Norman Clegg didn’t restrict himself to musings on ordinary day to day happenings. Like all true philosophers his mind wandered to higher things. Once or twice he dared to doubt the essence of the Almighty.
“If God is omnipotent what could he possibly want with my old woman?”
“We’ve all had that uncomfortable feeling that the Almighty is not all that competent.”
As a chapel goer he accepted the presence of an afterlife. But his belief did not escape his glass half empty personality. He said that his biggest worry about heaven was whether he would get used to the height. He never shared what other worries he had about the afterlife. He did postulate on one occasion that maybe he had come from another place to get to his current existence. When asked if his current existence could be heaven or the other place he was sure that it wasn’t hell because Yorkshire was too far north and he felt it would be further south. This barb of the old North South divide went totally unnoticed. In a rare visit to the optimistic side of the scale he hoped that Paradise might be a place where the sun came up when you were ready.

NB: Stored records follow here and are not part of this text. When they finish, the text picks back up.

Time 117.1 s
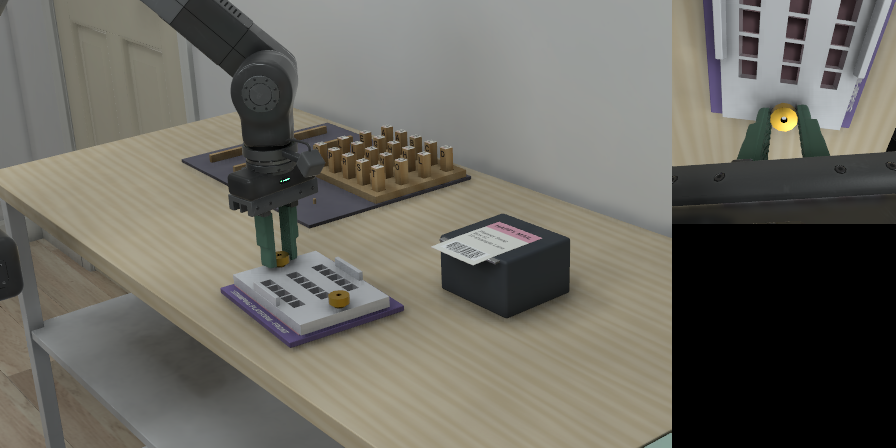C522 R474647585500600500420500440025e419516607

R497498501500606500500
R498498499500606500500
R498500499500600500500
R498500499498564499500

Despite his love of predictability and lack of enthusiasm for travel he was a bit of a social philosopher. He said he enjoyed hearing people talk about politics. It made him realise that there were things more boring than growing old. He reminded Compo that one of their acquaintances was a Tory and that Tories didn’t like people who were filthy and obscene. He suggested that was what the Labour Party was for. A bold statement in an area being worked over by Thatcher’s Tories during the miner’s strike.

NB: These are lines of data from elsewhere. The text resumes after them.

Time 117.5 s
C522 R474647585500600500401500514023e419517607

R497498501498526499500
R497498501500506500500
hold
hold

To a man who liked surety any social change was to be avoided at all costs no matter how laudable the aims of that change. His insightful comment that he believed that the trouble with revolutions in the name of freedom was how soon they made it compulsory for everybody certainly merits some consideration.
He did upset some nature lovers when he used the following example to muse on morality. Stoical Yorkshiremen probably didn’t bat an eyelid. He talked about a fellow who picked up a tiny bird and carried its quivering body across a busy junction and fed it to his cat. “Life’s like that,” he maintained, “a complex texture of conflicting moralities.”

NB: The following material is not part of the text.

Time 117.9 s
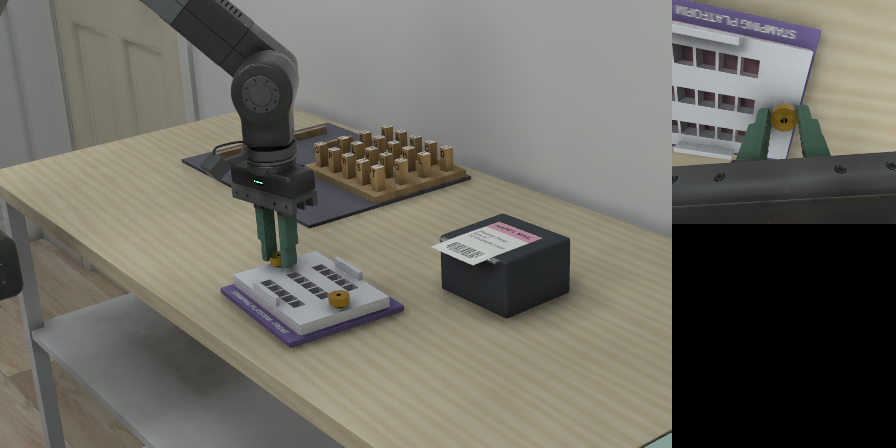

The changing nature of society did not suit him. He remembered a time of surety when if you were poor you could knock on any door and they would slam it shut in your face. People had character then. Now that we’re into an age of compassion, he bemoaned the fact that the world was full of people hating folk for hating folk.
His way of dealing with a world full of social reformers was simple because he believed that nothing irritates your social reformer more than finding some damn fool who’s happy. He was talking to Compo at the time.
This cynical view of life generated this swipe at the next generations. He suggested that the young were a great comfort as you grow older as they help you realise that at least you are going in the right direction. I’d love to test this out as an opening comment to a suitable group.
His natural reticence for any form of challenge didn’t totally dictate his life when he admitted that the fact that something was really none of his business was what made it much more interesting.
The physical comedy of this series could, if you were not attentive, override the the more subtle nuances of the excellent dialogue, which as a blow in to Yorkshire went someway to describe the stoical, down to earth, resilient nature of those people which I saw time and time again help them to overcome major challenges during the miners strike and the fundamental threat to a long established way of life and living. There were many reasons to justify a careful approach to life as exemplified by Cleggie.
Peter Sallis (Cleggie) was laid to rest alongside Bill Owen (Compo) in the graveyard at Upper Thong one and a half miles from Holmfirth, the centre of their Last of the Summer Wine retirement adventures. Cleggie, the pessimistic philosopher would have liked knowing he was heading to the next life among familiar people and places.
Norman Clegg’s attitude to life would not suit everyone so maybe it’s appropriate to leave the final word to a woman, the inimitable Nora Batty who might grudgingly concede that;
“He was no better than he ought to be.”